The actual problem with translating listing sites

Most multilingual plugins were built for blogs and corporate sites. They translate posts and pages. They handle menus and widgets. That works fine when your content is paragraphs of text.

Real estate listings aren’t paragraphs of text. A property has a title and a description, sure, but it also has a price, a number of bedrooms, GPS coordinates, a property ID, a status taxonomy, and dozens of custom fields that your theme’s search filters rely on to function. When a generic translation plugin creates a “translated copy” of a listing, it often duplicates or overwrites those structured fields in ways that quietly break filtering, sorting, and display.

The result is a site that looks translated on the surface. The listing pages read fine in Spanish or French. But when someone tries to filter by price range, or sort by bedrooms, the results come back wrong or empty. The site owner doesn’t notice because they’re checking the translated pages visually, not testing every filter combination in every language.

That’s the problem we set out to fix.

What the plugin actually does

The plugin lives inside your WordPress dashboard under a single menu called WPEstate Translate. It has a “Start Here” page that lays out the recommended setup order, because the sequence matters. Translating your listings before you’ve configured your taxonomy behavior and custom field rules will create problems you’ll have to undo later.

Here’s the setup sequence, and why each step exists.

Languages come first. You define which languages your site supports, set a default, and toggle visibility. Everything downstream depends on this being locked in: URL structure, string files, menu sync, and content translation all reference this list.

Theme and plugin strings come second. These are the small UI pieces that visitors see constantly: button labels, search placeholders, filter names, form text. The plugin scans your active theme and plugins, collects these strings, and lets you translate them per language. Then it generates proper translation files so WordPress loads them correctly. If you skip this step, you end up with a site where the listing descriptions are in French but the search bar still says “Search” and the filters still say “Property Status” in English. That looks unfinished, and it erodes trust with visitors.

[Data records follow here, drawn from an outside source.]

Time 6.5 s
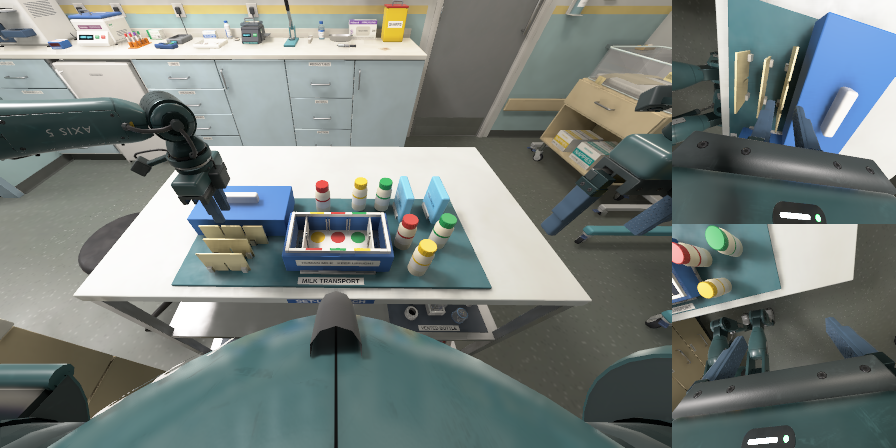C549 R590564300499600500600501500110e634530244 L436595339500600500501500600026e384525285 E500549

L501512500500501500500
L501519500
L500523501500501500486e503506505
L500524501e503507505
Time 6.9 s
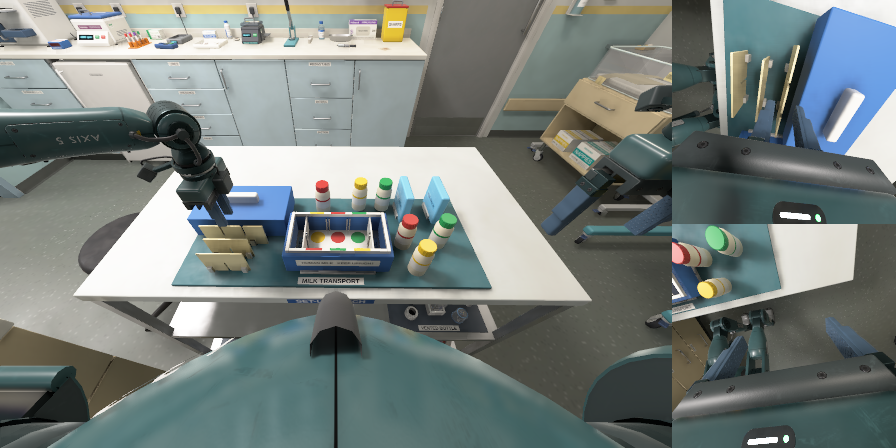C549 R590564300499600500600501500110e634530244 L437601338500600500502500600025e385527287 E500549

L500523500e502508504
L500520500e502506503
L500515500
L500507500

Taxonomy translation comes third. Your property categories, statuses, types, and locations are taxonomies, and your search filters are built on them. The plugin lets you choose, per taxonomy, whether terms should be translated per language, translated with missing terms hidden, or shared across all languages. The practical rule: if a taxonomy appears in a search filter, translate it and hide missing terms. Otherwise, a visitor switches to German and sees filter options that lead to zero results.

Custom field rules come fourth, and this is the step most people get wrong. The plugin shows you every custom field attached to your listings and lets you assign a behavior to each one. Some fields should always copy identically across translations: price, bedroom count, bathroom count, property ID, GPS coordinates. These aren’t text to be translated. They’re data your theme uses to query and display properties. Other fields should copy once and then allow local edits, like a custom headline you might want to tweak per language. And some fields should be fully independent per language, like a long-form description meant to read naturally.

If you skip this configuration and just run a bulk translation, the translated listings will look correct when you read them. But the data behind them won’t match what the theme expects. Prices might display wrong. Filters might miss properties. Search results might return nothing for certain combinations. It’s the kind of bug that doesn’t look like a bug until a real visitor tries to actually use the site.

Automatic translation comes fifth, once all the rules are in place. You pick a translation engine, add your API key, choose target languages and post types, and run the job. The plugin creates translated drafts that follow the taxonomy, string, and custom field rules you already defined. The output is a solid first pass. You still need to review and edit, but you’re editing inside a structure that won’t break your filters or data.

Menu synchronization comes sixth. You pick a source menu and a target-language menu, and the plugin copies the structure while mapping items to their translated counterparts. If a translation doesn’t exist yet, you set a fallback so the menu doesn’t have dead links.

Global settings come last. You set your URL strategy (subdirectories, for example), default language, and language switcher placement. After changing URL settings, flush your permalinks.

The one rule that prevents silent failures

If your translated listings look fine but search filters misbehave or numeric data displays incorrectly, the cause is almost always the same: structured fields were treated like translatable text.

Before you run any bulk translation job, go to Custom Field Rules and confirm that prices, IDs, coordinates, bedroom counts, and any other numeric or reference fields are set to copy, not translate. Translate the text that humans read. Leave the data that the theme queries alone.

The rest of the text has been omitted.